Menurut Raharjo (2005) dalam Mardin Purba, 2009, faktor-faktor yang memperlambat upaya mengurangi resiko penyebaran IMS adalah kurangnya akses penderita IMS kesarana pelayanan kesehatan, waktu buka klinik dan lokasi yang tidak strategis, keterbatasan biaya dalam membeli kondom di apotik, toko lain atau klinik, kurangnya rasa percaya diri, staf klinik yang memiliki sikap negative terhadap kegiatan seks dan penggunaan alat kontrasepsi atau karena ada larangan .

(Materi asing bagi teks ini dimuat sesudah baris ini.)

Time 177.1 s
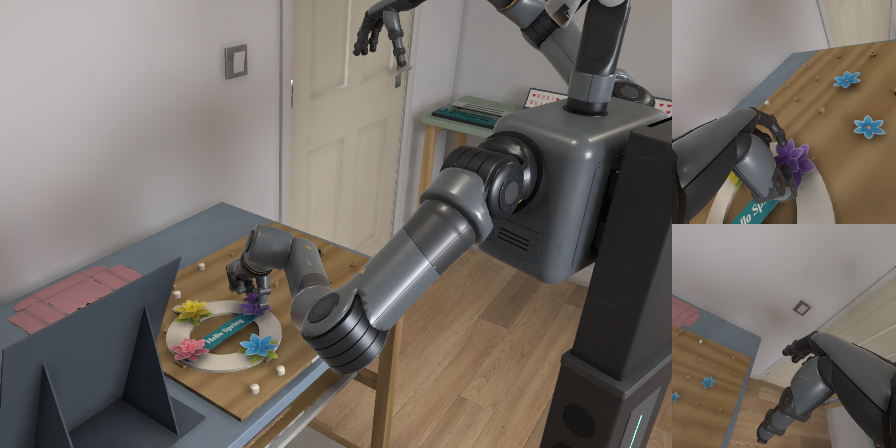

Berdasarkan uraian tersebut diatas, peneliti mencoba untuk mengetahui Hubungan Pelayanan Klinik IMS dengan Upaya Pencegahan dan Penanggulangan IMS pada Wanita Usia Subur Beresiko di Puskesmas Kuta Alam Banda Aceh.
1.2. Perumusan Masalah
Berdasarkan latar belakang diatas maka rumusan masalah dalam penelitian ini adalah “ Bagaimana Hubungan Pelayanan Klinik Infeksi Menular Seksual dengan Upaya Pencegahan dan Penanggulangan Penyakit Infeksi Menular Seksual pada Wanita Usia Subur Beresiko di Puskesmas Kuta Alam Banda Aceh Tahun 2013“.
1.3. Tujuan Penelitian
Tujuan penelitian ini adalah untuk mengetahui Hubungan Pelayanan Klinik
IMS dengan Upaya pencegahan dan Penanggulangan IMS pada Wanita Usia Subur Beresiko di Puskesmas Kuta Alam Banda Aceh Tahun 2013.
1.4. Hipotesis
Ada Hubungan Pelayanan Klinik Infeksi Menular Seksual dengan Upaya Pencegahan dan Penanggulangan Infeksi Menular Seksual pada Wanita Usia Subur Beresiko di Puskesmas Kuta Alam Banda Aceh Tahun 2013.
1.5. Manfaat Penelitian
Hasil penelitian ini diharapkan memberikan manfaat sebagai berikut : 1. Diharapkan bagi lahan penelitian dapat meningkatkan Program pelayanan sesuai dengan standar minimun klinik IMS .
2. Sebagai masukan bagi tenaga kesehatan agar memberikan advokasi dan mensosialisasikan kemasyarakat, KIE dengan kerjasama lintas sektoral.
3. Memperkaya wawasan dan implementasi ilmu yang diperoleh dari perkuliahan penanggulangan IMS.